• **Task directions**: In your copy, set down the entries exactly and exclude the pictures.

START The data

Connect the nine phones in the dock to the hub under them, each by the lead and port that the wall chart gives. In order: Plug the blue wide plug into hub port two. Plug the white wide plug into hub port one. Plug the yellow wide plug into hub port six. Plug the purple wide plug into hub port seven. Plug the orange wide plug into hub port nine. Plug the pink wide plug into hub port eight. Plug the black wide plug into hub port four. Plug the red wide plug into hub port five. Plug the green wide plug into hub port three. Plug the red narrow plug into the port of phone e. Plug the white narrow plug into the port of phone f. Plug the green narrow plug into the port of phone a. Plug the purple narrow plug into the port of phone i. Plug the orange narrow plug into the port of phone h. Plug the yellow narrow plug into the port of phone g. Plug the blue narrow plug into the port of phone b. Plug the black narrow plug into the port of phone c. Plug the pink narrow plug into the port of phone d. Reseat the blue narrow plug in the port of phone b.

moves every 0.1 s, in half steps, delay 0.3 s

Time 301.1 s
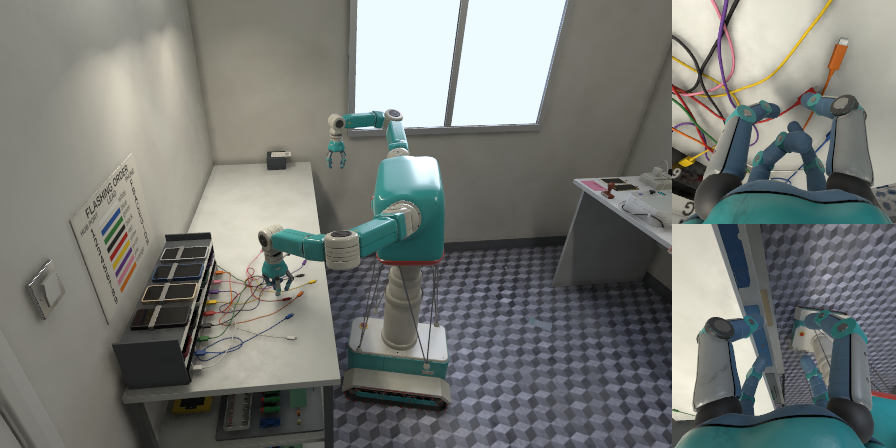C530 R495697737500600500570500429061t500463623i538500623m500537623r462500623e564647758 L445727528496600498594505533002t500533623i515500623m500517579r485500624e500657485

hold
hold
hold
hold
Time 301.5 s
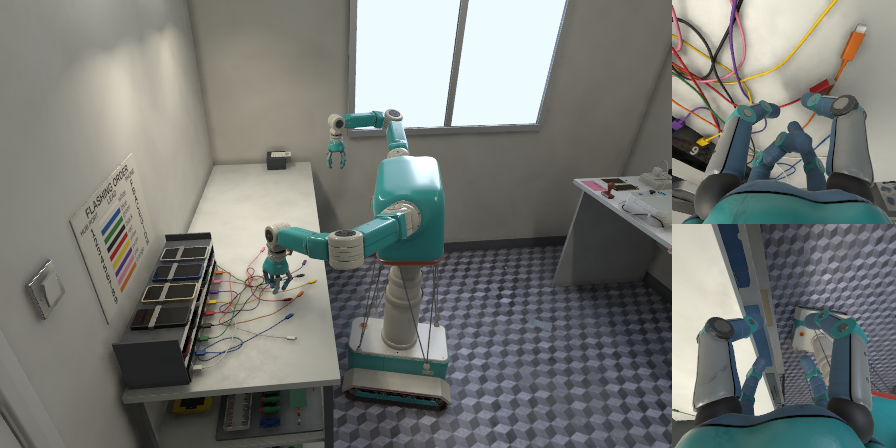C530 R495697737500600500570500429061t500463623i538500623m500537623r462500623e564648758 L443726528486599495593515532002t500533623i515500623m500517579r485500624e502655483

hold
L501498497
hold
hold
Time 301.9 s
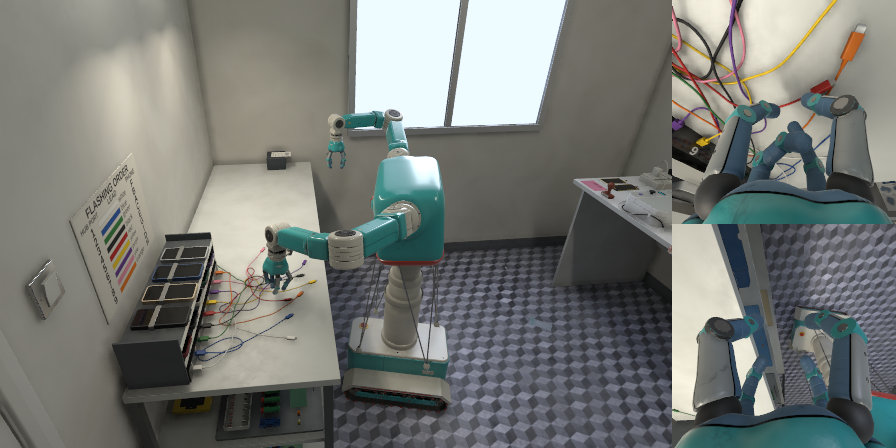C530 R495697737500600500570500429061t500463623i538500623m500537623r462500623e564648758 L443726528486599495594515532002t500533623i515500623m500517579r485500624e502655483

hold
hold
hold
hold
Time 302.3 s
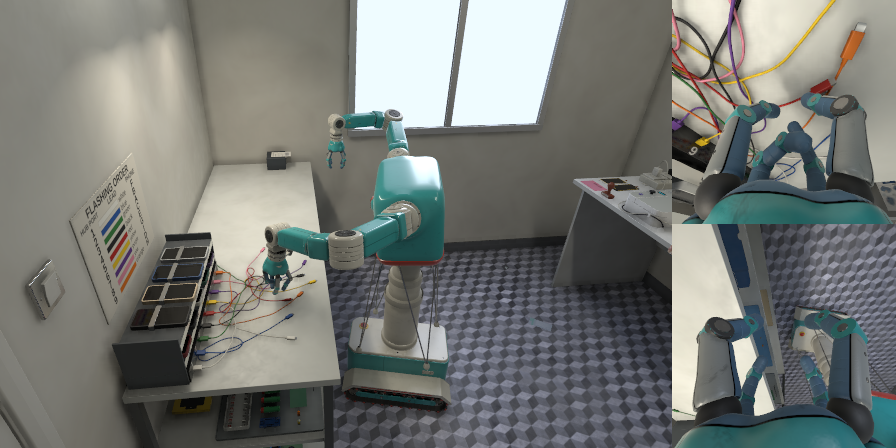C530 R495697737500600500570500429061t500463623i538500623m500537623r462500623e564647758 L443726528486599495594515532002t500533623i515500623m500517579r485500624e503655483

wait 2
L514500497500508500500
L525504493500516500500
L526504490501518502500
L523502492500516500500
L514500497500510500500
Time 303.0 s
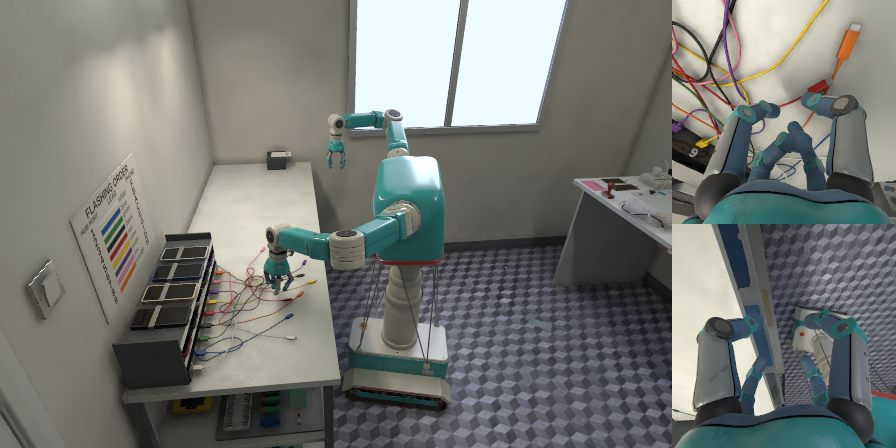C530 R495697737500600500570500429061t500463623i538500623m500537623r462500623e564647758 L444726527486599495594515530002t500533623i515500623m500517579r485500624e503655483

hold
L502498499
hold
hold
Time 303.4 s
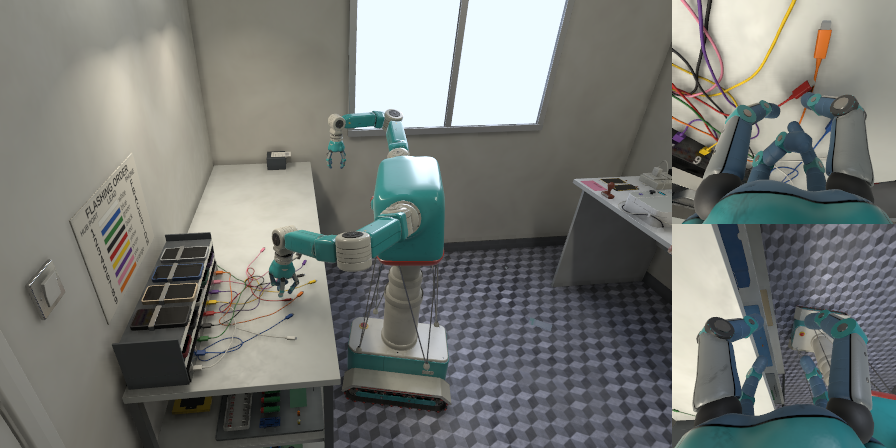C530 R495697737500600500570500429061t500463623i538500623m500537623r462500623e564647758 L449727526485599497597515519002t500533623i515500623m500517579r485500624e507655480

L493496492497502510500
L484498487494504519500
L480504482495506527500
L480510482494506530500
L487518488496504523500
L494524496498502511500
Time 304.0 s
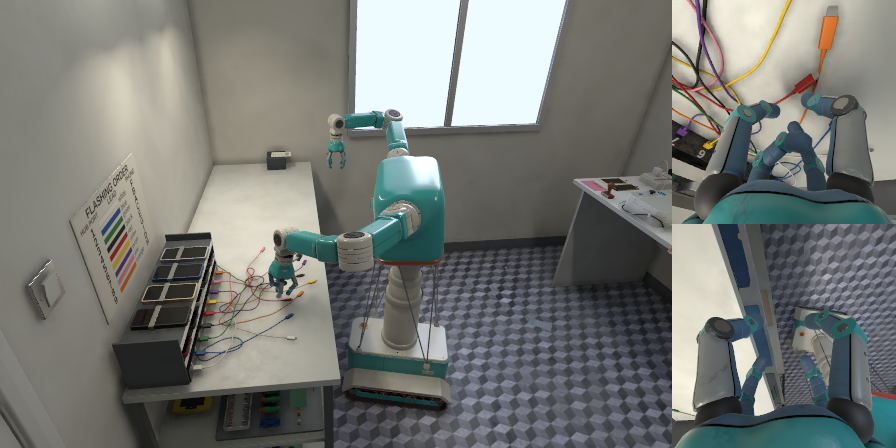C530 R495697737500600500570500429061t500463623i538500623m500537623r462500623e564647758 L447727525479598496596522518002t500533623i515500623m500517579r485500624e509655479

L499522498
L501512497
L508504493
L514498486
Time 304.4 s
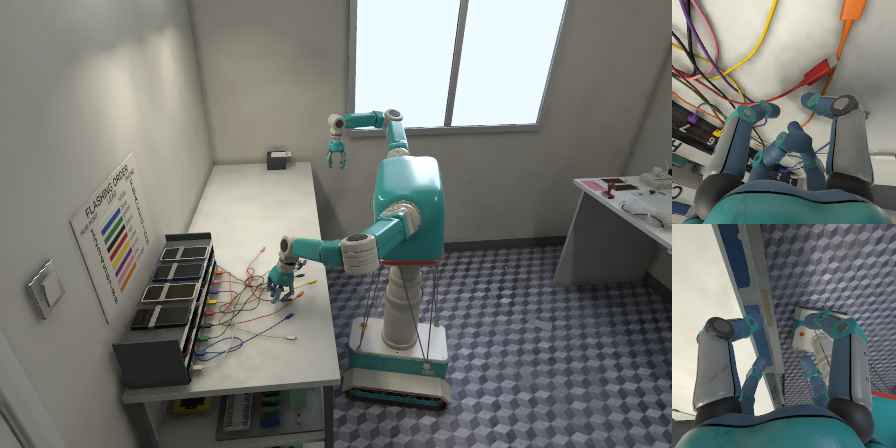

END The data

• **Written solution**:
Connect the nine phones in the dock to the hub under them, each by the lead and port that the wall chart gives. In order: Plug the blue wide plug into hub port two. Plug the white wide plug into hub port one. Plug the yellow wide plug into hub port six. Plug the purple wide plug into hub port seven. Plug the orange wide plug into hub port nine. Plug the pink wide plug into hub port eight. Plug the black wide plug into hub port four. Plug the red wide plug into hub port five. Plug the green wide plug into hub port three. Plug the red narrow plug into the port of phone e. Plug the white narrow plug into the port of phone f. Plug the green narrow plug into the port of phone a. Plug the purple narrow plug into the port of phone i. Plug the orange narrow plug into the port of phone h. Plug the yellow narrow plug into the port of phone g. Plug the blue narrow plug into the port of phone b. Plug the black narrow plug into the port of phone c. Plug the pink narrow plug into the port of phone d. Reseat the blue narrow plug in the port of phone b.

moves every 0.1 s, in half steps, delay 0.3 s

Time 301.1 s
C530 R495697737500600500570500429061t500463623i538500623m500537623r462500623e564647758 L445727528496600498594505533002t500533623i515500623m500517579r485500624e500657485

hold
hold
hold
hold
Time 301.5 s
C530 R495697737500600500570500429061t500463623i538500623m500537623r462500623e564648758 L443726528486599495593515532002t500533623i515500623m500517579r485500624e502655483

hold
L501498497
hold
hold
Time 301.9 s
C530 R495697737500600500570500429061t500463623i538500623m500537623r462500623e564648758 L443726528486599495594515532002t500533623i515500623m500517579r485500624e502655483

hold
hold
hold
hold
Time 302.3 s
C530 R495697737500600500570500429061t500463623i538500623m500537623r462500623e564647758 L443726528486599495594515532002t500533623i515500623m500517579r485500624e503655483

wait 2
L514500497500508500500
L525504493500516500500
L526504490501518502500
L523502492500516500500
L514500497500510500500
Time 303.0 s
C530 R495697737500600500570500429061t500463623i538500623m500537623r462500623e564647758 L444726527486599495594515530002t500533623i515500623m500517579r485500624e503655483

hold
L502498499
hold
hold
Time 303.4 s
C530 R495697737500600500570500429061t500463623i538500623m500537623r462500623e564647758 L449727526485599497597515519002t500533623i515500623m500517579r485500624e507655480

L493496492497502510500
L484498487494504519500
L480504482495506527500
L480510482494506530500
L487518488496504523500
L494524496498502511500
Time 304.0 s
C530 R495697737500600500570500429061t500463623i538500623m500537623r462500623e564647758 L447727525479598496596522518002t500533623i515500623m500517579r485500624e509655479

L499522498
L501512497
L508504493
L514498486
Time 304.4 s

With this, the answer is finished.